The use-case I was talking about is specifically to maintain a v1 branch for users who have not yet been able to migrate to v2 - including realeasing bugfixes and the like on that branch (say, as v1.7.3 etc), while still deprecating v1, so new users don't use it unconsciously.

Ah. This use case is not a match for the semantics of deprecated as we have laid them out. According to this proposal, if you are actively maintaining a v1 branch with bugfixes, it is necessarily not deprecated.

[sylr]

The use-case I was talking about is specifically to maintain a v1 branch for users who have not yet been able to migrate to v2 - including realeasing bugfixes and the like on that branch (say, as v1.7.3 etc), while still deprecating v1, so new users don't use it unconsciously.
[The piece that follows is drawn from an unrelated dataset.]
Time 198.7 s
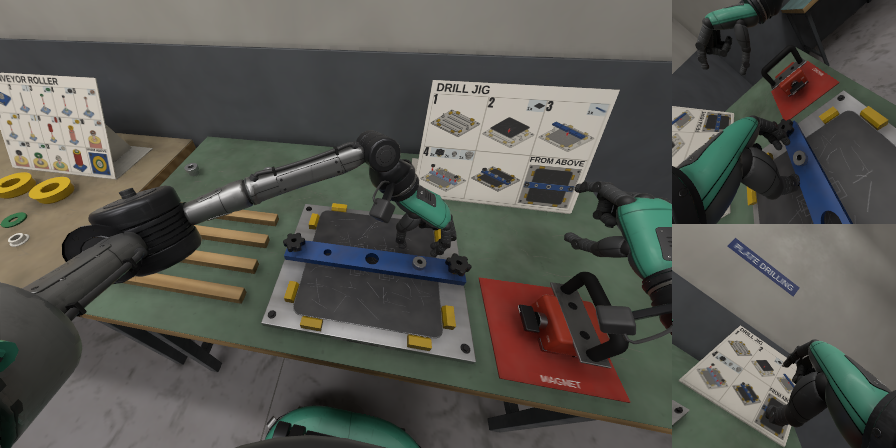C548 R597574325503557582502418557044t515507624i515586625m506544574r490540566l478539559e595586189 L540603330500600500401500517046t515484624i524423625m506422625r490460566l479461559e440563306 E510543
You want to maintain a deprecated branch ? that seems paradoxical but if you really want to then:

v1.7.0 (not deprecated) -> v1.7.1 (deprecated) -> v1.7.2 (patch release not deprecated) -> v1.7.3 (deprecated).

each time you patch your deprecated branch you release a tag which is not deprecated then you release a deprecated one just after.

[fatih]

When package producers decide that a major version is deprecated, the intent is for them to create a new minor or patch release of that major version with the deprecated directive in the go.mod.

Is this intent a SHOULD or MUST? Can a producer deprecate a package without bumping the patch or minor version?

[peterbourgon]

@fatih

Can a producer deprecate a package without bumping the patch or minor version?

No, deprecation is defined as the go.mod including the deprecated directive, and that change, like any other semantic change to a module, can't be applied to existing versions, only new ones.